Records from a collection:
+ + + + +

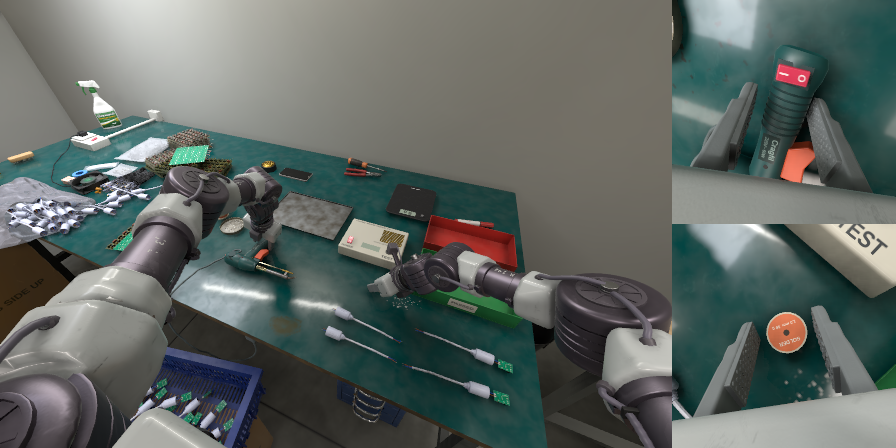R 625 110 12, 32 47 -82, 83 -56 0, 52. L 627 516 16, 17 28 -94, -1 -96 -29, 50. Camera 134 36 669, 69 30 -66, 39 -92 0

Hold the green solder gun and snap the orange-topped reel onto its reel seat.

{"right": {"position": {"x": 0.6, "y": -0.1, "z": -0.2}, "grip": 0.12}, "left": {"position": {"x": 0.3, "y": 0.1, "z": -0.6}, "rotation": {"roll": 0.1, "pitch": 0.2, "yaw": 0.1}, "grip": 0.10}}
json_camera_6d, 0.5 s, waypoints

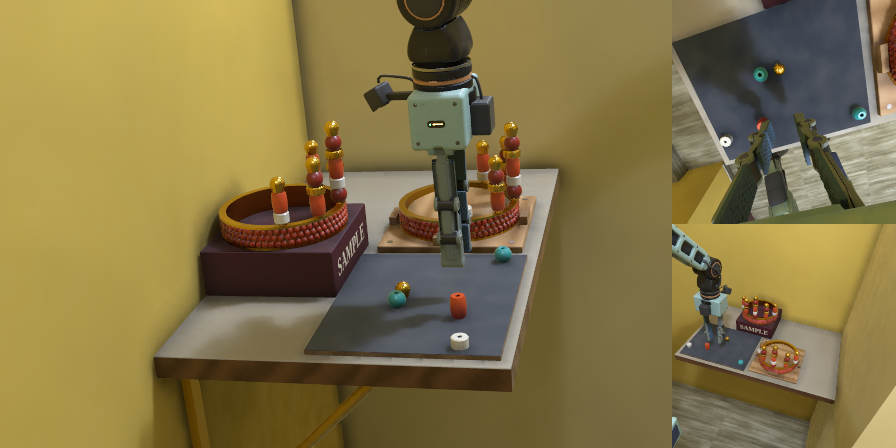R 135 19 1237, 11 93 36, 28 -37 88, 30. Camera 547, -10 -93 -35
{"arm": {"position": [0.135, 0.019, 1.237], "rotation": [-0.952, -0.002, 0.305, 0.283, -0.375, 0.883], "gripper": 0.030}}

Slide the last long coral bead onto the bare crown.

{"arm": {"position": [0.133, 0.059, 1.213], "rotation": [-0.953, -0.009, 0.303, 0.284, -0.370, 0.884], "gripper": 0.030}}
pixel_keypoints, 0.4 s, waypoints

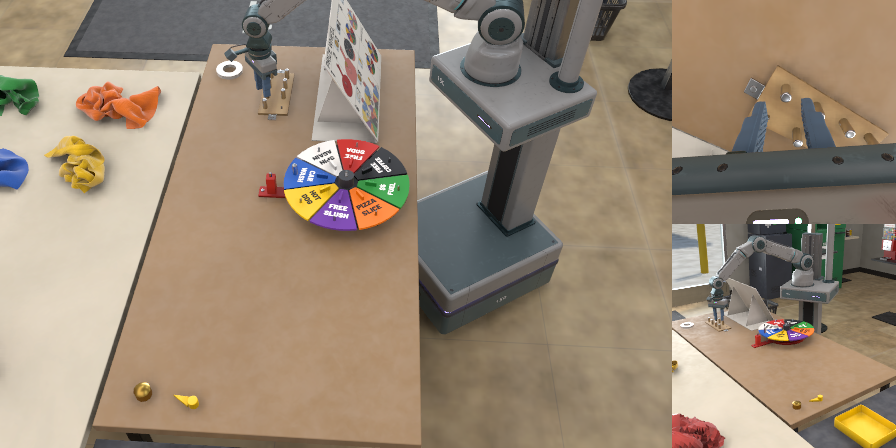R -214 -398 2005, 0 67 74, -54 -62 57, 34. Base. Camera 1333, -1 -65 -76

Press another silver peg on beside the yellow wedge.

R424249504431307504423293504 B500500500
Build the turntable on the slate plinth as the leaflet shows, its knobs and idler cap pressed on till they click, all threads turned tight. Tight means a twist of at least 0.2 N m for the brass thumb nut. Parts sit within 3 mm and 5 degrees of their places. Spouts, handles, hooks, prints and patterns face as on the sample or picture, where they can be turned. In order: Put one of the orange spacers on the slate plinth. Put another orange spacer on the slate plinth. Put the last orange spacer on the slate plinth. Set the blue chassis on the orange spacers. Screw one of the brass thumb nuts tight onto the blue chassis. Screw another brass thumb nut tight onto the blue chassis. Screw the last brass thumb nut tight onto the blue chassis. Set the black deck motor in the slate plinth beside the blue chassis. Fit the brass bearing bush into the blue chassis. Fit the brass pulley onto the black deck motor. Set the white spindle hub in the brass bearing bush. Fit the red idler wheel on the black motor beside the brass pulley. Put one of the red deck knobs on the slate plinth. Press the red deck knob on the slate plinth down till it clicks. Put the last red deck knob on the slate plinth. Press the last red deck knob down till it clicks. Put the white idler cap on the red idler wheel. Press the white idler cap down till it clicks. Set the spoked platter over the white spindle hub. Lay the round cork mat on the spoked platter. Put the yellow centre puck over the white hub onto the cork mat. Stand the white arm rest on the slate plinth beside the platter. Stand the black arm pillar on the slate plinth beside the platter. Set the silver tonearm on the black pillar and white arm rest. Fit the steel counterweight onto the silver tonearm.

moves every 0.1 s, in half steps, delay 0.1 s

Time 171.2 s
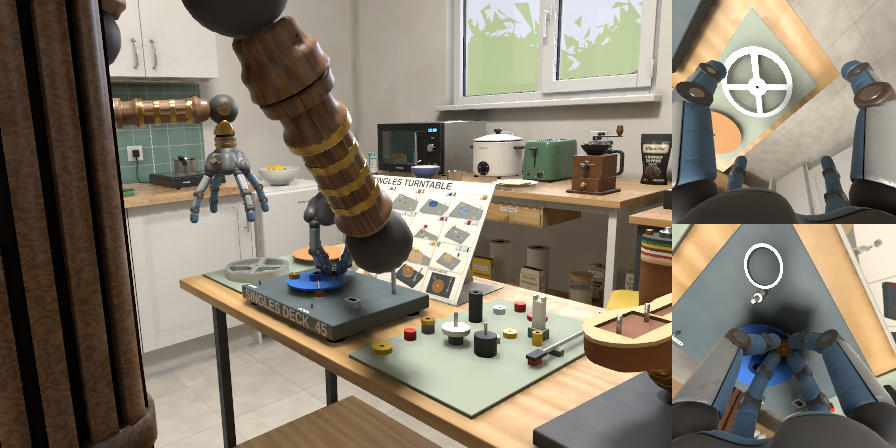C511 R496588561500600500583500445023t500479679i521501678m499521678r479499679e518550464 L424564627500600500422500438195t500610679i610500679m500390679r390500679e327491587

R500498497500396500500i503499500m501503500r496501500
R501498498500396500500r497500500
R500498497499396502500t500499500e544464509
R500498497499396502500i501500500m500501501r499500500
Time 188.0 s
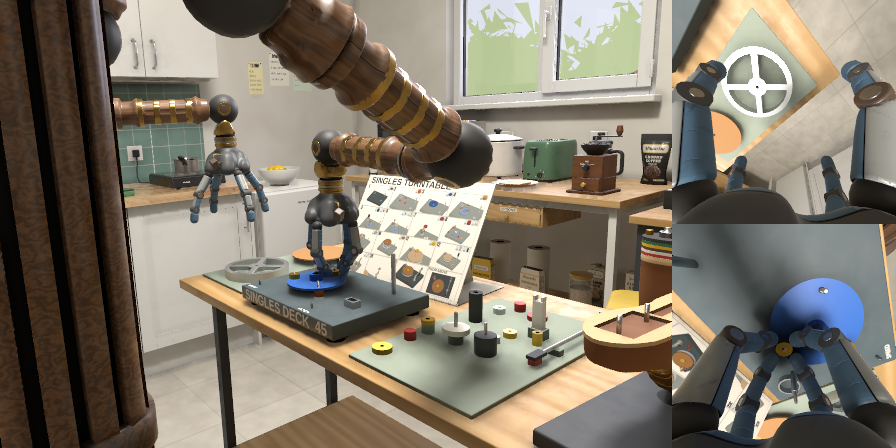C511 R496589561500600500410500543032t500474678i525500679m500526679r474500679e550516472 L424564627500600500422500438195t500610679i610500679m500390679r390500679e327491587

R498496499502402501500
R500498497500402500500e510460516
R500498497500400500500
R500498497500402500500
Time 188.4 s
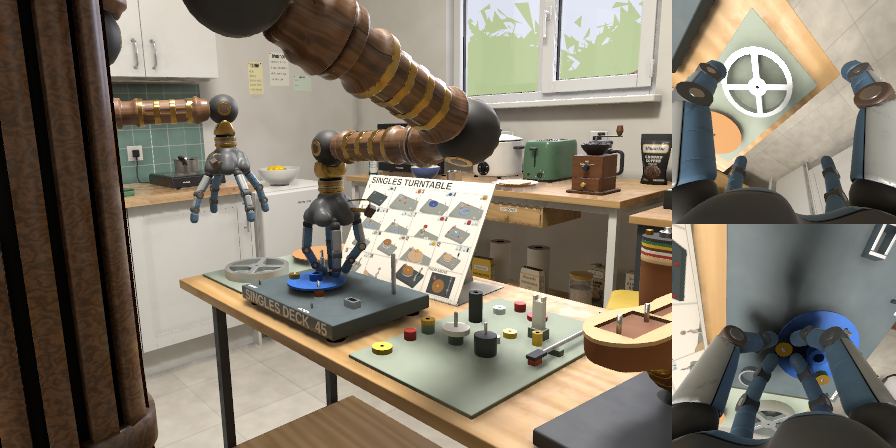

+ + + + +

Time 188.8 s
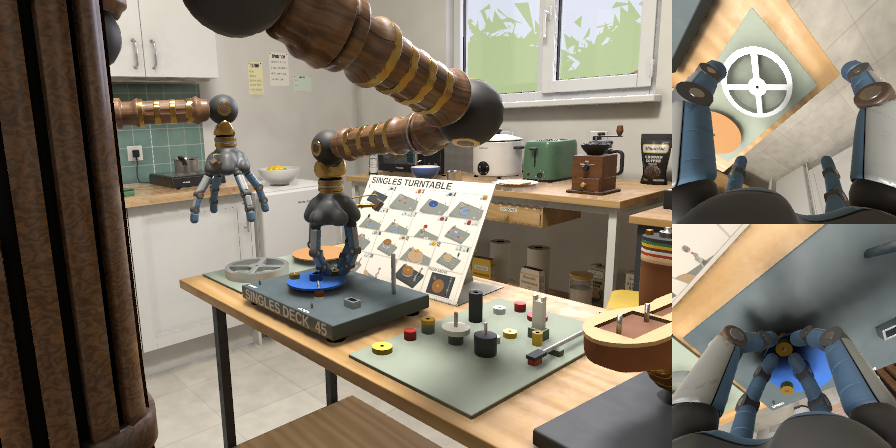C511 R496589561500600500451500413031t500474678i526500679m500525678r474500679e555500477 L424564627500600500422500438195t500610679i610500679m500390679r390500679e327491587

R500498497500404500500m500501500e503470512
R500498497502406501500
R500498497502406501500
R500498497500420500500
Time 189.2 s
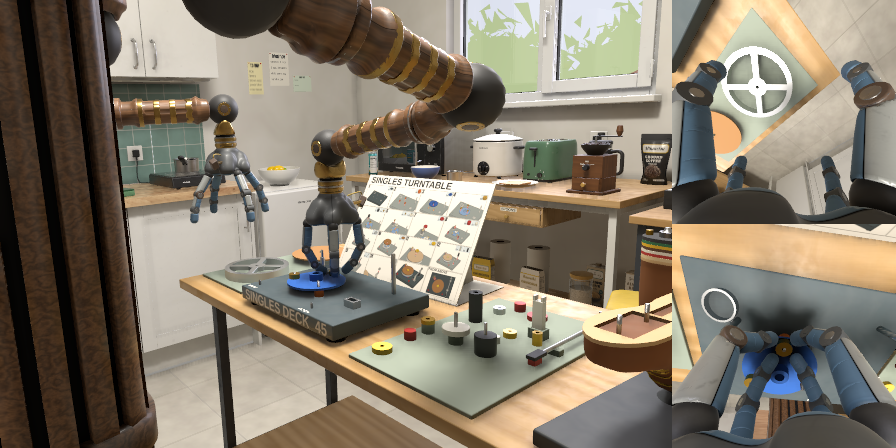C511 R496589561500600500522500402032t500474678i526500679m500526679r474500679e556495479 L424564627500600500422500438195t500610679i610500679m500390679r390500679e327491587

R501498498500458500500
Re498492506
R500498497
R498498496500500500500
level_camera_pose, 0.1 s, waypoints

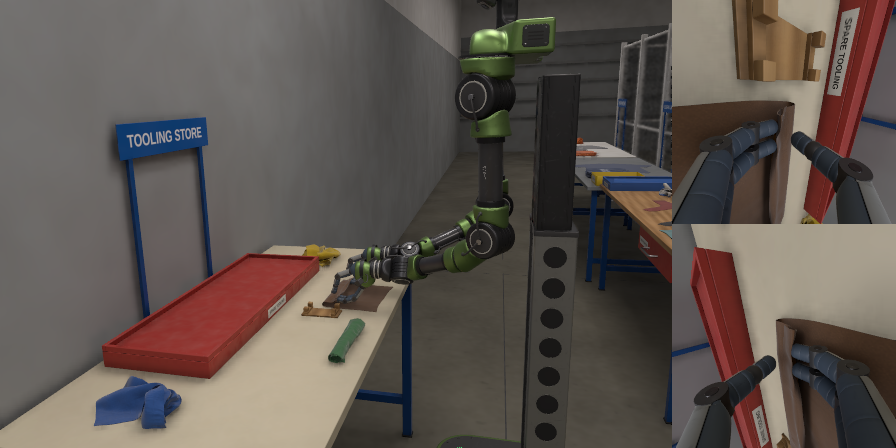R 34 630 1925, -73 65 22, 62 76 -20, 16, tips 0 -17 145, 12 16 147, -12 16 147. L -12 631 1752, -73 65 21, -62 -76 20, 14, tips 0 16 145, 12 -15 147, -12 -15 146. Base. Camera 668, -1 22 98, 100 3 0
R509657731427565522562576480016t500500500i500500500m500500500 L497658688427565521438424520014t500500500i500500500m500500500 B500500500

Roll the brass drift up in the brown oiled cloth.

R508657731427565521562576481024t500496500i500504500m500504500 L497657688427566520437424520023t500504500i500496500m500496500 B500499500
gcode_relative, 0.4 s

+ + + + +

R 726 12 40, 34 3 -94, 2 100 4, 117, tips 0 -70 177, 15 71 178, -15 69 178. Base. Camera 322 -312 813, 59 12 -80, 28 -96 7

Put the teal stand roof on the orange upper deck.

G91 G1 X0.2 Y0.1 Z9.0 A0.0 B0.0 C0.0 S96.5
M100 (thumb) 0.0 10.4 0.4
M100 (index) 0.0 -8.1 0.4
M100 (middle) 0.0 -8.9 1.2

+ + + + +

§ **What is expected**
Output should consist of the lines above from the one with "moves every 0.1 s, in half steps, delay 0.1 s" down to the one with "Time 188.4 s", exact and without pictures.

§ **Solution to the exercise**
moves every 0.1 s, in half steps, delay 0.1 s

Time 171.2 s
C511 R496588561500600500583500445023t500479679i521501678m499521678r479499679e518550464 L424564627500600500422500438195t500610679i610500679m500390679r390500679e327491587

R500498497500396500500i503499500m501503500r496501500
R501498498500396500500r497500500
R500498497499396502500t500499500e544464509
R500498497499396502500i501500500m500501501r499500500
Time 188.0 s
C511 R496589561500600500410500543032t500474678i525500679m500526679r474500679e550516472 L424564627500600500422500438195t500610679i610500679m500390679r390500679e327491587

R498496499502402501500
R500498497500402500500e510460516
R500498497500400500500
R500498497500402500500
Time 188.4 s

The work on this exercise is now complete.